Correct, I am saying that the conclusion is not fact.

It may be a fact that the paper authors made such a conclusion, but I regard that as irrelevant to the premise that AG WG should include this particular bullet in the Conformance Issues document. But without reading the article, I am not confident that the authors reach this conclusion. The phrasing used in the abstract is not entirely unambiguous.

— You are receiving this because you were mentioned. Reply to this email directly, view it on GitHub https://github.com/w3c/wcag/issues/1622#issuecomment-792927840, or unsubscribe https://github.com/notifications/unsubscribe-auth/AAJL443IFVSOQKEL64NOOYDTCUCM7ANCNFSM4XFYAR2Q .

-- ​John Foliot | Principal Accessibility Specialist

"I made this so long because I did not have time to make it shorter." - Pascal "links go places, buttons do things"

bruce-usab commented 3 years ago

@johnfoliot , sticking to the very narrow issue raised by @DavidMacDonald at the start of this thread, which I now find that @sajkaj has (accidently) over-written, we can recognize the real concern raised by these researchers without this particular quotation from the abstract.
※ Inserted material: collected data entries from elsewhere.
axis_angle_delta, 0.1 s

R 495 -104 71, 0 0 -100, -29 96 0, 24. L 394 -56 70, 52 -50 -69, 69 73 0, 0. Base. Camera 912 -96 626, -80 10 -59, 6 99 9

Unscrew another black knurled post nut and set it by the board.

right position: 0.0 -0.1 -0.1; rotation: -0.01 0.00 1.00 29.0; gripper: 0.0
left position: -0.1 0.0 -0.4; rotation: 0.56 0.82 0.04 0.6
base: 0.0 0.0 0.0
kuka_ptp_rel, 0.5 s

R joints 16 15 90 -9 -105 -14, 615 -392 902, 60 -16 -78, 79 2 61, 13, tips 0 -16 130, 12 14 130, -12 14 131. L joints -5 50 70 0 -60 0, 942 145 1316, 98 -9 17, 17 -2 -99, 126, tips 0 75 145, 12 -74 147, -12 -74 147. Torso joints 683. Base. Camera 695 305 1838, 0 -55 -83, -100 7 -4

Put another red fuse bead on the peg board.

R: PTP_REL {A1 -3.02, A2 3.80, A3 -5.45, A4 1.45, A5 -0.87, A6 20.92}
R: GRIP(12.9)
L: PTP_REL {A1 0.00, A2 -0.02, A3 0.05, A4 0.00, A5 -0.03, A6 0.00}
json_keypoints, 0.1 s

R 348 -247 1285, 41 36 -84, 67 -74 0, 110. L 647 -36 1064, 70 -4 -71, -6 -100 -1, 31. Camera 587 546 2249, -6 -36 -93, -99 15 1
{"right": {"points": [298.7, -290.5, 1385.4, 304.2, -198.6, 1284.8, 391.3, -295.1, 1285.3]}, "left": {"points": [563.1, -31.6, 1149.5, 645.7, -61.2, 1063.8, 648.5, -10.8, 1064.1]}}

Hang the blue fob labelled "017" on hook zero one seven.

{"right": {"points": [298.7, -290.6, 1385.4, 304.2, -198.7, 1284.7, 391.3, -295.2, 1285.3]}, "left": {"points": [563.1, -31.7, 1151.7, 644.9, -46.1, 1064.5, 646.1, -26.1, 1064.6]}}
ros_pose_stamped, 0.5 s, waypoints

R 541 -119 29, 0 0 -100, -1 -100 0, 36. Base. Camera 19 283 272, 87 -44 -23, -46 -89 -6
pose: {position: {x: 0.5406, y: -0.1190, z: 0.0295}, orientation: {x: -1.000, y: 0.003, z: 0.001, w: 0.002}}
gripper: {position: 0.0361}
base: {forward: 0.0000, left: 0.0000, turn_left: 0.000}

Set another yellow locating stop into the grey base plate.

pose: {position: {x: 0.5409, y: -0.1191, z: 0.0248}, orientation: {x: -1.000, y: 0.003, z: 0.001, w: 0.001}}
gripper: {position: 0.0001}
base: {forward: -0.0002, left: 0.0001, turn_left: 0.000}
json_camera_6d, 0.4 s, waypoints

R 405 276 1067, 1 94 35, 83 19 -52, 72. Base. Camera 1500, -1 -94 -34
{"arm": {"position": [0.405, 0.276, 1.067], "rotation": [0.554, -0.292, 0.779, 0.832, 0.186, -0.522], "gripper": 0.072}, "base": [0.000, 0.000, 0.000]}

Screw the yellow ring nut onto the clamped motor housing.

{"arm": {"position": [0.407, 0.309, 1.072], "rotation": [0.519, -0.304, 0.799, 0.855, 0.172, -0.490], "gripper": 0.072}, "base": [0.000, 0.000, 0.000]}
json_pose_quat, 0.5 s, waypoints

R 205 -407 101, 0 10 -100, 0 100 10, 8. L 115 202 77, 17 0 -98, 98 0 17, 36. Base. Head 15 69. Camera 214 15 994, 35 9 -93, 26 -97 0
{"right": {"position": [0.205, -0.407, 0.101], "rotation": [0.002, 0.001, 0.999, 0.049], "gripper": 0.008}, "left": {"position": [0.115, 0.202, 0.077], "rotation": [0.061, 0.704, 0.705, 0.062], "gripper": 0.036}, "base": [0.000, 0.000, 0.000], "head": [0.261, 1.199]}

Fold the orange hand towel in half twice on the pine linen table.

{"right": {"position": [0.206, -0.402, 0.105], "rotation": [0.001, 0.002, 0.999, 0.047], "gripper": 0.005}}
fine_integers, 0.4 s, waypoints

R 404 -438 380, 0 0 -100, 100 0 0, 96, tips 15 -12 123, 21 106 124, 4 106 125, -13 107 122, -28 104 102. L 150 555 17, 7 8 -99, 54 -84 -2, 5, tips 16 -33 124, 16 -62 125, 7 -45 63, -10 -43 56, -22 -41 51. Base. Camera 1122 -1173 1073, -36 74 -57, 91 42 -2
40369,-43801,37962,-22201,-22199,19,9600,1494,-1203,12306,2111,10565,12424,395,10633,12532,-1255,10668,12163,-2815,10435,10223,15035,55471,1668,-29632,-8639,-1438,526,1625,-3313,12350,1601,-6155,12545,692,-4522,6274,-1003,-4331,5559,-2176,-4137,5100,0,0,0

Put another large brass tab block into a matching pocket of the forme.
Further, I would argue that including the quote (because it is so easily debunked) is counter-productive to the important lesson that inter-rater reliability needs to be improved.

sajkaj commented 3 years ago

My apologies to everyone, and especially to @DavidMacDonald, for over-writing the head of this issue. David's original text has now been restored. It had been my intent to comment, but I misused the hub command. My apologies.

sajkaj commented 3 years ago

The section of the Challenges document being discussed in this issue is a straight copy and paste from Silver Problem Statements. As @jspellman notes above, there was a data loss event that resulted in a loss of all the hyperlinks in the original, as well as in the copy submitted into the Challenges doc. So, I am gratefully accepting the citation on behalf of the Challenges doc, and I'm sure a PR against the original would also be welcome. If you can help with additional citations missing from Challenges (and from the upstream doc), I'm confident we'd all appreciate having those. I am, however, leaving the conclusion drawn from Silver Research for further discussion in Silver and AGWG. I don't feel it's appropriate for me, as document Editor, to make that substantive change on my own. Meanwhile, please note the current Editor's Draft for Challenges has moved Section 5 to an [https://raw.githack.com/w3c/wcag/conformance-challenges-5aside/conformance-challenges/index.html#silver-research-problem-statements](Appendix C in the latest Challenges draft). Please now create PR against that draft.

bruce-usab commented 3 years ago

Reopening because the pull request did not actually address the issue raised by @DavidMacDonald. In my opinion, this is something the AG WG would appreciate having called to their attention.

alastc commented 3 years ago

Hi @sajkaj, as the Silver problem statements are not an official (draft) note, there is a higher bar. This issue should remain open until the original point is addressed, or it comes to the group to agree not to address it.

sajkaj commented 3 years ago

Agreed. My bad--yet again in this issue. I meant to hit "Comment," not "comment and close." But, I was in too much of a hurry to post before being late to the Silver call. I agree the underlying question remains unresolved, even if the citation is now available.